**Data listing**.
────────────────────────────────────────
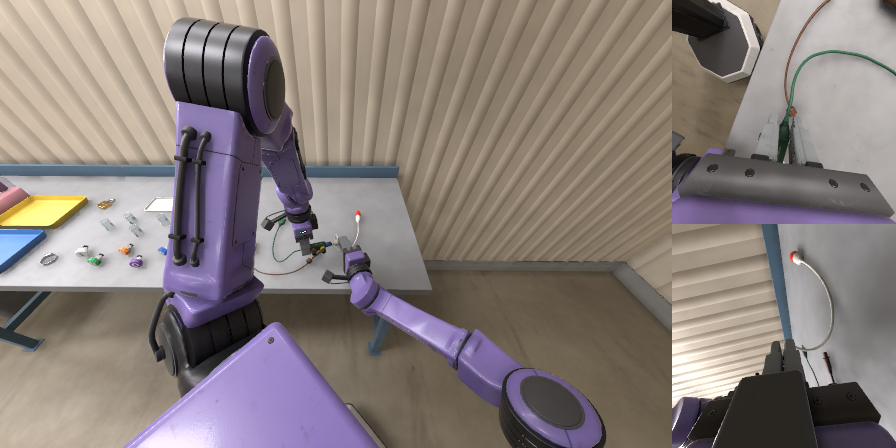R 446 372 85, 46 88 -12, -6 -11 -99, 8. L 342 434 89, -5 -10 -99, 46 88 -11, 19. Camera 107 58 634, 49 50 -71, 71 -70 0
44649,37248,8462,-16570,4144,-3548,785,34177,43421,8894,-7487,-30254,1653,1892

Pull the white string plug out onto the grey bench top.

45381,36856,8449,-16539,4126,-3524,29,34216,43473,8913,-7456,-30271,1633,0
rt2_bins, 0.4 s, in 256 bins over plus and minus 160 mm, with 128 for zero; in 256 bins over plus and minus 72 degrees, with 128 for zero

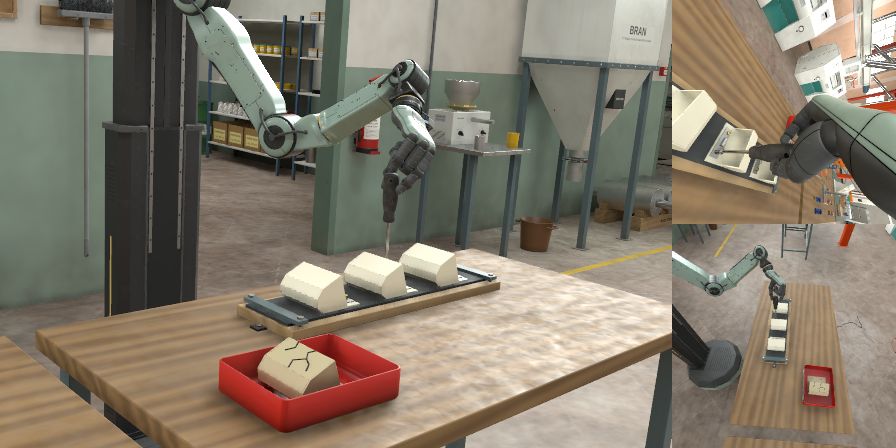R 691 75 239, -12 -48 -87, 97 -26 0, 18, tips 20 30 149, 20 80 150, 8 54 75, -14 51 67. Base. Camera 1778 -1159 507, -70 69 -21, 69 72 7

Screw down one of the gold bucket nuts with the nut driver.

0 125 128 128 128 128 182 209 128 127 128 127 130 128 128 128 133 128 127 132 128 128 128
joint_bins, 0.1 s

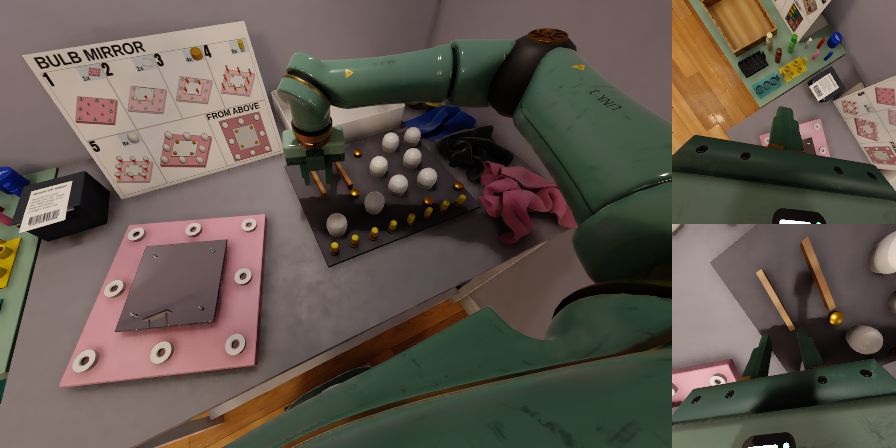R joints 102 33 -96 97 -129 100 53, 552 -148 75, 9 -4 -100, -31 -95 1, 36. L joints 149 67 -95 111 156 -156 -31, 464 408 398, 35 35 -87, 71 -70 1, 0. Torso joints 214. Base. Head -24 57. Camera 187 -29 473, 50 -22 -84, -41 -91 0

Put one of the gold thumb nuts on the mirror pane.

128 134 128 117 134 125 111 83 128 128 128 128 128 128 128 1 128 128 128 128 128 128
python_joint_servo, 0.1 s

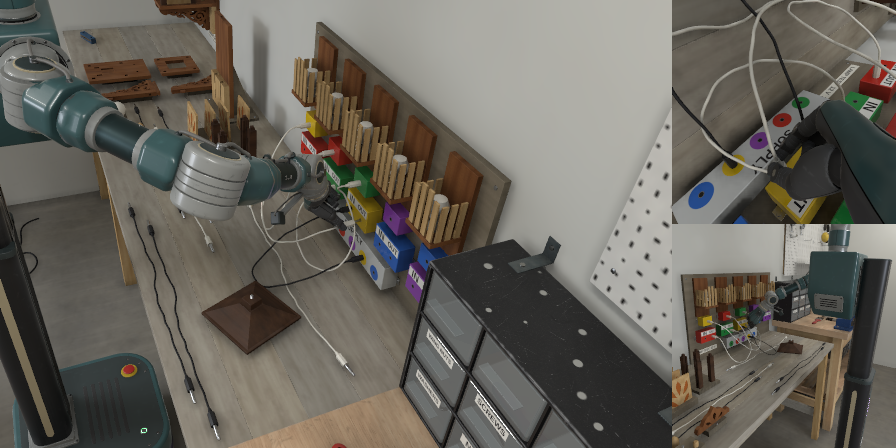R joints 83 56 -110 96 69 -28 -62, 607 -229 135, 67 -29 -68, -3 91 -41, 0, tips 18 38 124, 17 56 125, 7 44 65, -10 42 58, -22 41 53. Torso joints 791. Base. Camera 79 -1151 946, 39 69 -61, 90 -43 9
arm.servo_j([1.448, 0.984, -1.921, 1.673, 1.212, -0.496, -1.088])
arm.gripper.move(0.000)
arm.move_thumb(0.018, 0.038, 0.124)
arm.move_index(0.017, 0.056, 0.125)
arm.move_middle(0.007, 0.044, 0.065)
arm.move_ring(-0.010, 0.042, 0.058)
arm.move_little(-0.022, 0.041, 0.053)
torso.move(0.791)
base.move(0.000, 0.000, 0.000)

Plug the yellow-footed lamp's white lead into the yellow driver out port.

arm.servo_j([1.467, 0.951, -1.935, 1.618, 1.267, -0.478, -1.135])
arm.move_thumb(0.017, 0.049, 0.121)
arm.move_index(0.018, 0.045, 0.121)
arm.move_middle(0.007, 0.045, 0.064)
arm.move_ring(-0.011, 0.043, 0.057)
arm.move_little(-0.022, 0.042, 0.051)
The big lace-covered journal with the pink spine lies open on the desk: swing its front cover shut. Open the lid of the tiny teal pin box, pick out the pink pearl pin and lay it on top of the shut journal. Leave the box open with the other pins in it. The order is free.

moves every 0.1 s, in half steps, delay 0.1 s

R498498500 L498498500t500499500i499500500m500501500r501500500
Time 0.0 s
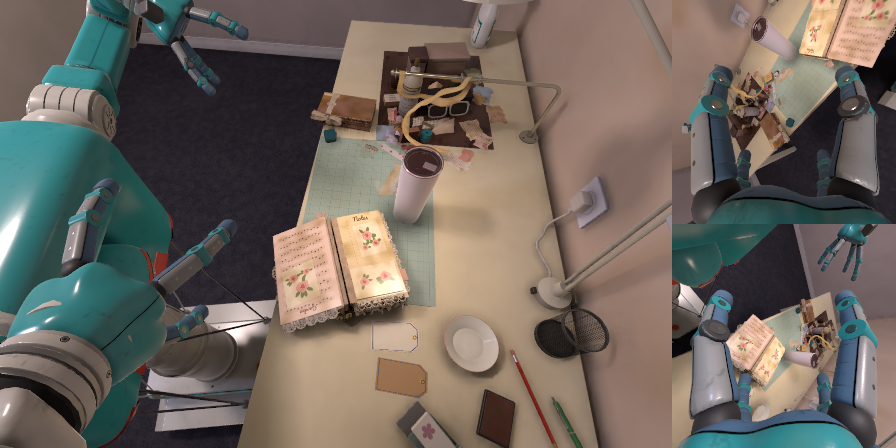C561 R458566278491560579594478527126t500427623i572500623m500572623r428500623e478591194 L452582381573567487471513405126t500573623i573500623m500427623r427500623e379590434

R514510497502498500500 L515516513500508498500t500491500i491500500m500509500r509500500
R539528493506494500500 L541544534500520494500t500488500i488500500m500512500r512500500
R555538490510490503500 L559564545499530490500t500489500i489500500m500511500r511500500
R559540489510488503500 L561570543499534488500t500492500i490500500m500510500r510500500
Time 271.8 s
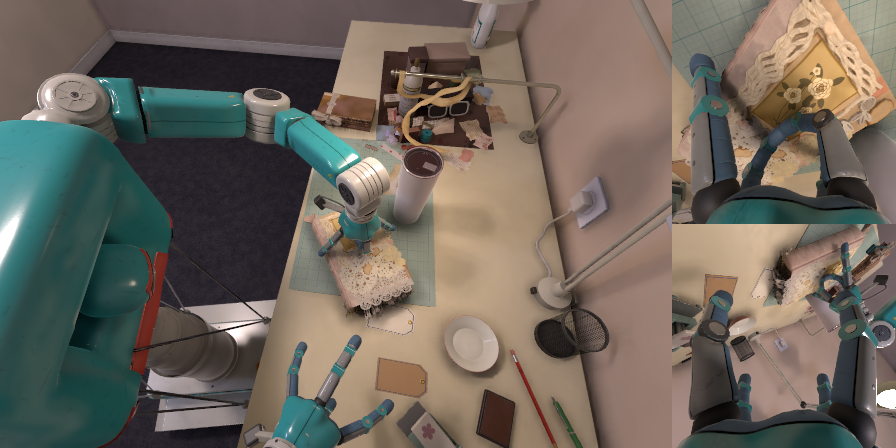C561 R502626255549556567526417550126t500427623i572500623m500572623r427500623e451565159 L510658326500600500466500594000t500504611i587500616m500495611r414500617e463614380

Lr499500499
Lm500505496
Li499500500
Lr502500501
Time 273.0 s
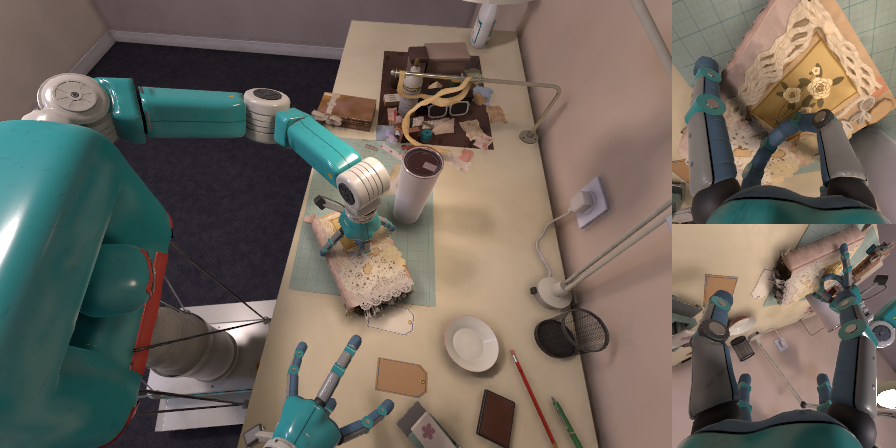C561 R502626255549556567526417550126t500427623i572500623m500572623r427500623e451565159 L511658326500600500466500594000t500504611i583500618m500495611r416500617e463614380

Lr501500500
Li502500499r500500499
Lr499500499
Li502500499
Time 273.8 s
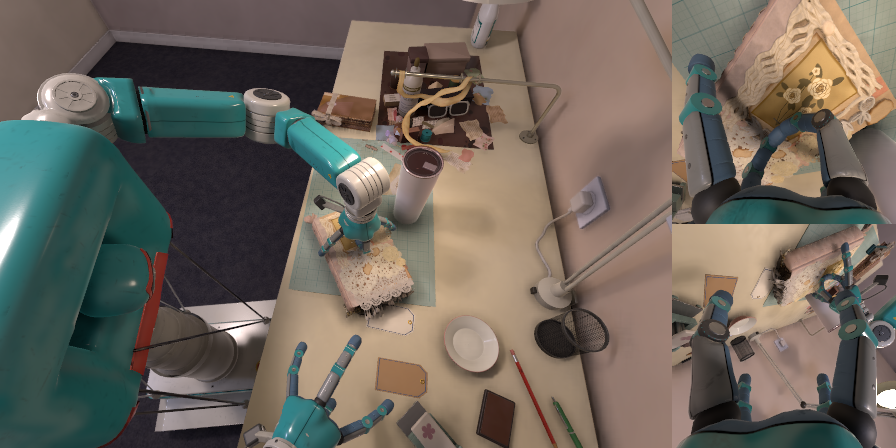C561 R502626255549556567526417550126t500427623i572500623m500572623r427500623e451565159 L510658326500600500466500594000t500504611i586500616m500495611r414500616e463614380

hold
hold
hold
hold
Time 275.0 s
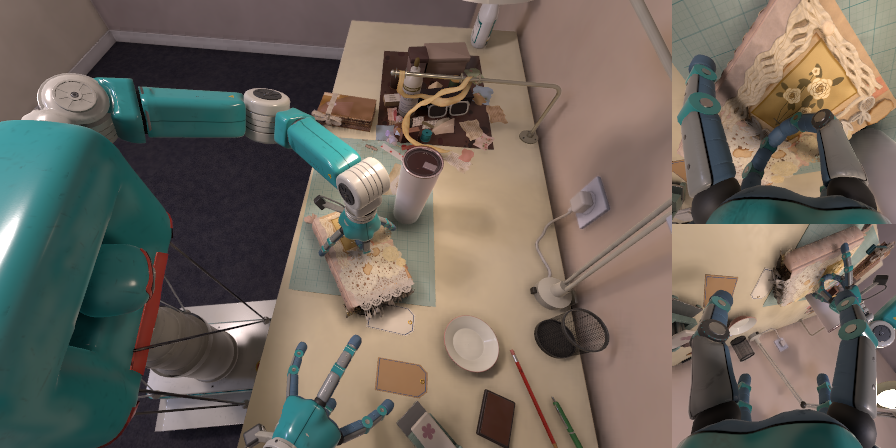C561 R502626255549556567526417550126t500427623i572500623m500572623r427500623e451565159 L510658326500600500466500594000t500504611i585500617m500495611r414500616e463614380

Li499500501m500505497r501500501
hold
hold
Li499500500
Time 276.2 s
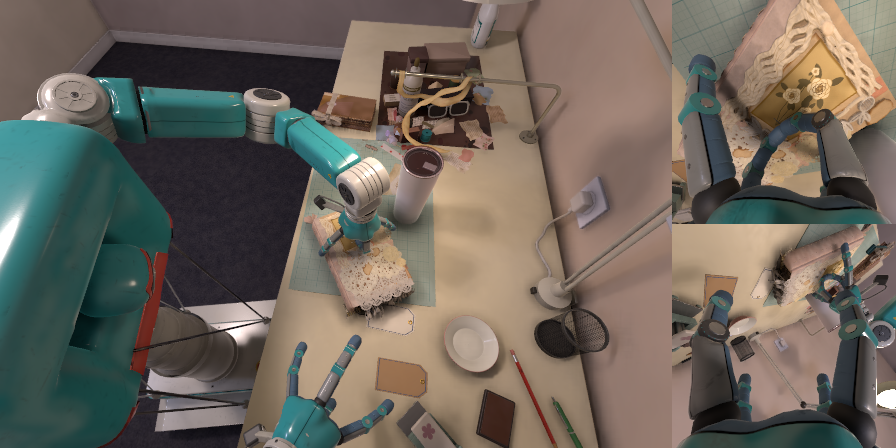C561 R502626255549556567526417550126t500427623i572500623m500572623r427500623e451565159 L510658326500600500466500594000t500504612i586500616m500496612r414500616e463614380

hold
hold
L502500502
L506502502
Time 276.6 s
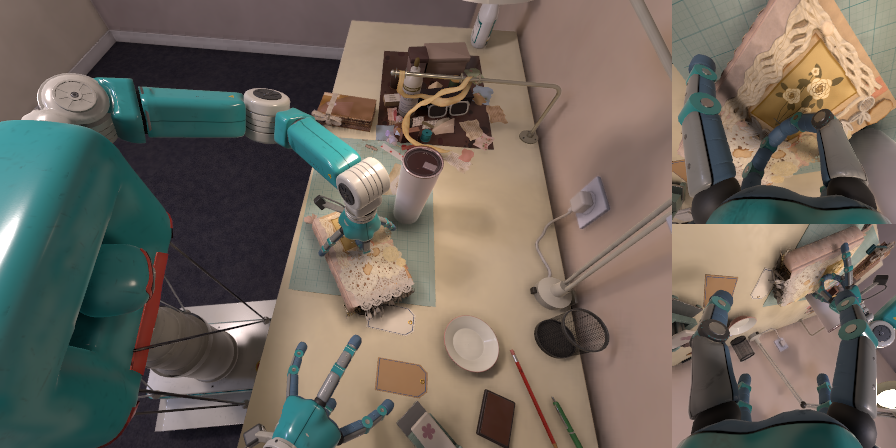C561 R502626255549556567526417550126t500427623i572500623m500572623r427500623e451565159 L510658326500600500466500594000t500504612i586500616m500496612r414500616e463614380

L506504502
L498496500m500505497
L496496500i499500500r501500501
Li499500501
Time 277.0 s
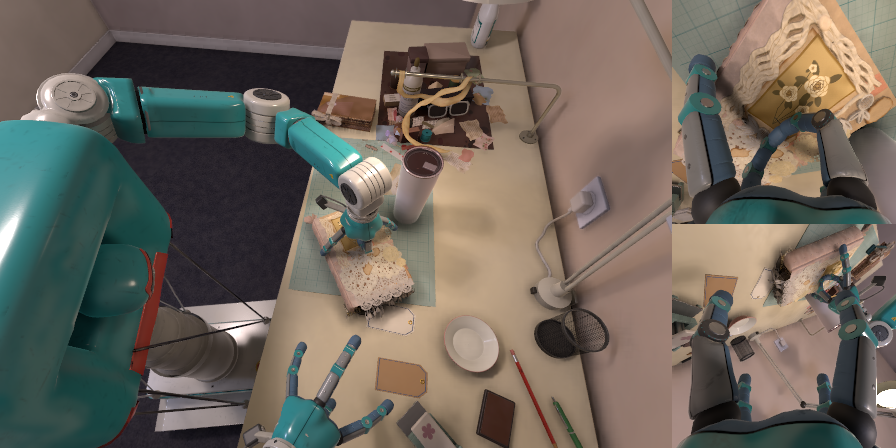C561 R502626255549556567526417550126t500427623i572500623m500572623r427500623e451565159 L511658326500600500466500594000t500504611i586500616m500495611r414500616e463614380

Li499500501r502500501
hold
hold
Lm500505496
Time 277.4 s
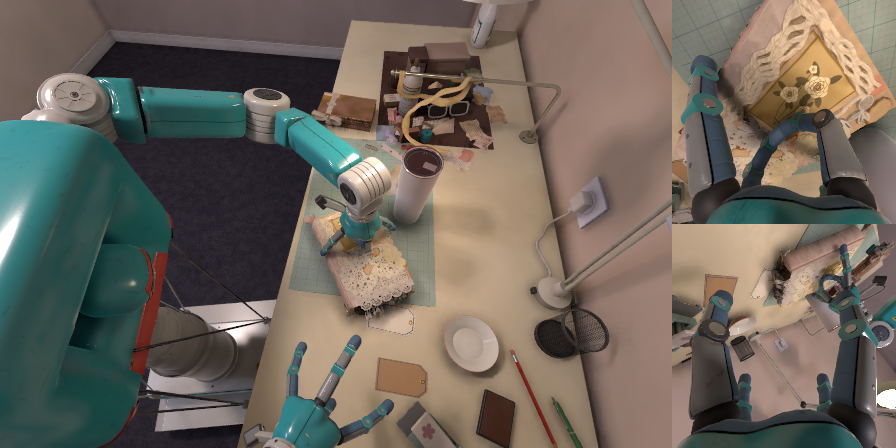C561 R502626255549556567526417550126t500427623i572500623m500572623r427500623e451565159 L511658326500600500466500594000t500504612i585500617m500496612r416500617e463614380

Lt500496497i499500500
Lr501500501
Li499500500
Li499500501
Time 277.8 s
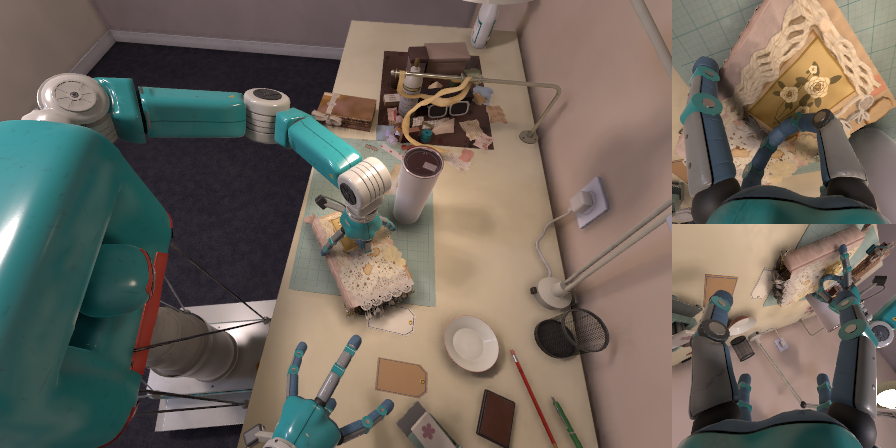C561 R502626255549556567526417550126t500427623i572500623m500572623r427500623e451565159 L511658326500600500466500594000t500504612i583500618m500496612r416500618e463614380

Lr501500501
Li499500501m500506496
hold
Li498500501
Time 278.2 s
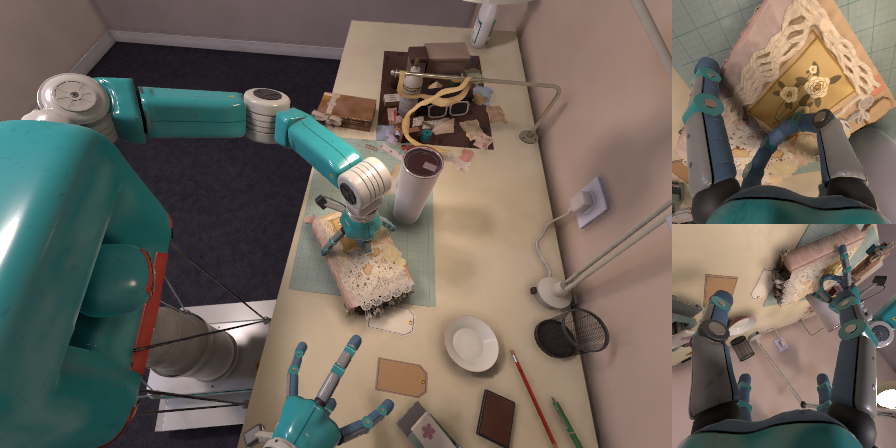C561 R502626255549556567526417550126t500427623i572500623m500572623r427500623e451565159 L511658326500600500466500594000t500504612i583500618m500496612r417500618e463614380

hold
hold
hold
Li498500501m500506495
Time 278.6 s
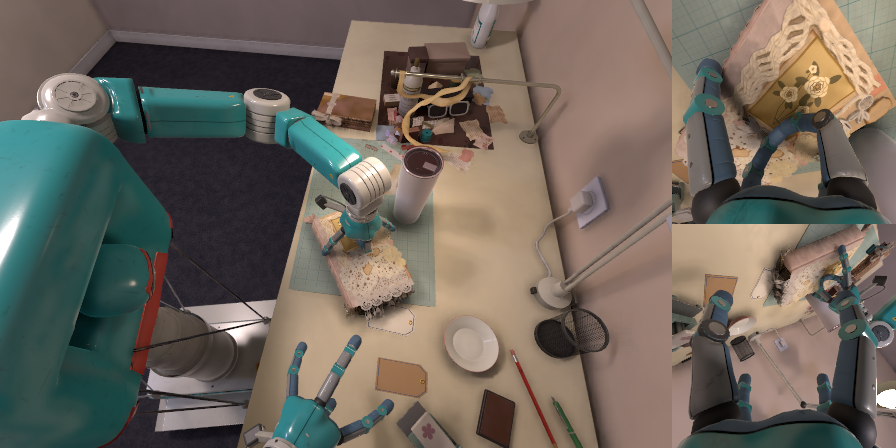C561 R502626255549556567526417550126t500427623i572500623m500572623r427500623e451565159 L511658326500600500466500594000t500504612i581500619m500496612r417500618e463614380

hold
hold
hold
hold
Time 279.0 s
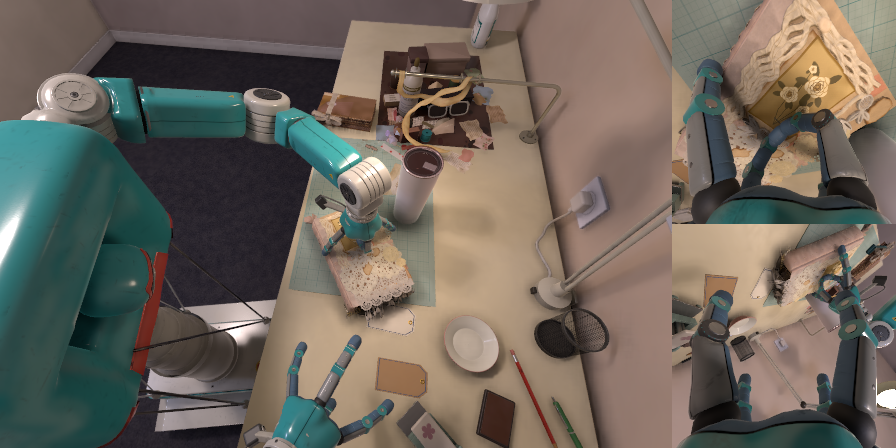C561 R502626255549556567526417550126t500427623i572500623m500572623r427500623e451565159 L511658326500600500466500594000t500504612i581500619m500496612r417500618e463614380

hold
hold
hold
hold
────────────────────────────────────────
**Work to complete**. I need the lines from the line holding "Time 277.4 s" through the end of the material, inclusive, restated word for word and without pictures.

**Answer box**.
Time 277.4 s
C561 R502626255549556567526417550126t500427623i572500623m500572623r427500623e451565159 L511658326500600500466500594000t500504612i585500617m500496612r416500617e463614380

Lt500496497i499500500
Lr501500501
Li499500500
Li499500501
Time 277.8 s
C561 R502626255549556567526417550126t500427623i572500623m500572623r427500623e451565159 L511658326500600500466500594000t500504612i583500618m500496612r416500618e463614380

Lr501500501
Li499500501m500506496
hold
Li498500501
Time 278.2 s
C561 R502626255549556567526417550126t500427623i572500623m500572623r427500623e451565159 L511658326500600500466500594000t500504612i583500618m500496612r417500618e463614380

hold
hold
hold
Li498500501m500506495
Time 278.6 s
C561 R502626255549556567526417550126t500427623i572500623m500572623r427500623e451565159 L511658326500600500466500594000t500504612i581500619m500496612r417500618e463614380

hold
hold
hold
hold
Time 279.0 s
C561 R502626255549556567526417550126t500427623i572500623m500572623r427500623e451565159 L511658326500600500466500594000t500504612i581500619m500496612r417500618e463614380

hold
hold
hold
hold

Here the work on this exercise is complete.